Лицо, сидящее за столом, вызывало глубокое почтение. Это однажды хорошо сформулировал Пастернак. Брошенная жена, Женя, однажды захотела стоять на трибуне во время демонстрации (одно время была такая мода) и потребовала у Бориса, чтобы он достал ей пропуск. Он побежал в Союз писателей и упросил дать ему пропуск для утешения и развлечения Жени. Накануне праздника ему дали вожделенную бумажку, но оказалось, что пропуск выписан на его имя. Секретарша посочувствовала и посоветовала не смущаться - пусть Евгения Владимировна идет по этому пропуску, кто там станет разбираться... Женя пошла, но ее не пропустили, и начался скандал по поводу незаконной передачи пропуска. "Чего вы поверили девчонке-секретарше?" - спросила я Пастернака, выслушав его жалобы. "Как не поверить, - возразил Пастернак, - ведь она сидит за столом!" Нами овладело смертное почтение ко всем, кто сидит за столом. С тех пор повелось словечко - мы проверяли значимость человека, спрашивая: "А он сидит за столом?" Чечановский сидел за столом с ящиками. Это предвещало, что разговор в коридоре будет серьезным.

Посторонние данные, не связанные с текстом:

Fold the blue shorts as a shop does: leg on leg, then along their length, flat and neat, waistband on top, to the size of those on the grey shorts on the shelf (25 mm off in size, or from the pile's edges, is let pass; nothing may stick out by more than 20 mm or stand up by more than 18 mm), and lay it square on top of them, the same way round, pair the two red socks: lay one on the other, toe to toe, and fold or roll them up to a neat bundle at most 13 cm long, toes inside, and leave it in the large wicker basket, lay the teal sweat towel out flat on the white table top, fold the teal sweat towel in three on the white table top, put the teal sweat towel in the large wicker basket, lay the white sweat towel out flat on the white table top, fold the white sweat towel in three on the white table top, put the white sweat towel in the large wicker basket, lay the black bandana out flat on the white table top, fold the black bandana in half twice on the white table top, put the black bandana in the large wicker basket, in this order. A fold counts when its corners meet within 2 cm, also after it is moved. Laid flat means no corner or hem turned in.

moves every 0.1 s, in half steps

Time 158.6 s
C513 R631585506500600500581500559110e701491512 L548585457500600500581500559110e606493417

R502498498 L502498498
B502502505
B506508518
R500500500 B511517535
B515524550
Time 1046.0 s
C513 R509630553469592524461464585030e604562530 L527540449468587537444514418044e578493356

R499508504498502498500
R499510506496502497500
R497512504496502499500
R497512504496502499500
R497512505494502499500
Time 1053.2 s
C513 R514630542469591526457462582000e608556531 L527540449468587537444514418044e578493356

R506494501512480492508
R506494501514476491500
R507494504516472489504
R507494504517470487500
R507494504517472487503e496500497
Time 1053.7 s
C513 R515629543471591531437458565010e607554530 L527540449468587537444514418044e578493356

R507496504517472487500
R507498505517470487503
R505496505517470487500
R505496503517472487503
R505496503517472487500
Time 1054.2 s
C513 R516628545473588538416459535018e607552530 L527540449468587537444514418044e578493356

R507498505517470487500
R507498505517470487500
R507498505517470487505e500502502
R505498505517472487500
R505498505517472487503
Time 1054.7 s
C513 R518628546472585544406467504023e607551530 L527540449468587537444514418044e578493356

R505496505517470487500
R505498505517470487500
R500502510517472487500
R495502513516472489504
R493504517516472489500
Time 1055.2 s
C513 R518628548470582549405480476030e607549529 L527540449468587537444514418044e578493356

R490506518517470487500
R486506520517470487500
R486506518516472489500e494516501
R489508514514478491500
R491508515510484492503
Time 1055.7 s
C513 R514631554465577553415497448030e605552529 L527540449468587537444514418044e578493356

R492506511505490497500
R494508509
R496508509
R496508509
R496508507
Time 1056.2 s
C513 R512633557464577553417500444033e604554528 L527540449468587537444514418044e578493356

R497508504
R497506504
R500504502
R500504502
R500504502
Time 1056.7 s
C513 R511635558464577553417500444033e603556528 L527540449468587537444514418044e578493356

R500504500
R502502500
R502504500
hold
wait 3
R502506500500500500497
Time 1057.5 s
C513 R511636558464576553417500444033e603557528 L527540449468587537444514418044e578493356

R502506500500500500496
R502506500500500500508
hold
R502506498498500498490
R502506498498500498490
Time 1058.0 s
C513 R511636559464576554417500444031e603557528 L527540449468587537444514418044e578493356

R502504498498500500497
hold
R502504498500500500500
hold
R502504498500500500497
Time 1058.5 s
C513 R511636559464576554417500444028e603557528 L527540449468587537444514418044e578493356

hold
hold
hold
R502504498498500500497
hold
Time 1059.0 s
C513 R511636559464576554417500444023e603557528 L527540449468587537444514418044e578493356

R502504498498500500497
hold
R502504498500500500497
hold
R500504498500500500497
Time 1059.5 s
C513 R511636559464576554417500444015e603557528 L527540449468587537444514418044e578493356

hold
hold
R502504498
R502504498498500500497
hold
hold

Чечановский посоветовал, чтобы Мандельштам сразу, не откладывая, "отказался" от "Путешествия в Армению". Я не спросила, в какой форме должен быть отказ, потому что подумала, что речь идет о собрании сочинений и Чечановский хочет, чтобы Мандельштам не включал рукопись во второй том. Впоследствии Чечановский сказал мне, что следовало выступить с покаянным письмом в прессе. Эпоха покаянных писем еще не закончилась. Ее расцвет выпал на мою работу с Чечановским в "ЗКП". К нему стояла очередь авторов покаянных писем, добивавшихся скорейшего напечатанья. Особенно много было психологов и педа-гогов-теоретиков, потому что какие-то течения только подверглись разгрому. Не задала я Чечановскому и другого вопроса: почему он обращается ко мне, а не к Мандельштаму? Ведь он бывал у нас и ему ничего не стоило поговорить с Мандельштамом. Этого вопроса я не задала, потому что знала об особом приеме - на мужей воздействовали через жен. Охранительницы домашнего очага, почуяв беду, с такой силой наседали на мужей, что они, слегка поскандалив в четырех стенах, являлись к начальству смирные как овечки и безропотно подписывали все, что им предлагали, меняли взгляды и вычеркивали куски из романов. Муж считал, что он приносит жертву ради семьи, и это сознание облегчало ему совесть. Жена ходила заплаканная и замордованная, но в душе радовалась, что спасла мужа. Приближались времена, когда уже ничего не спасало, кроме случая. В августе 1933 года своевременное покаяние еще могло спасти или хоть отсрочить гибель.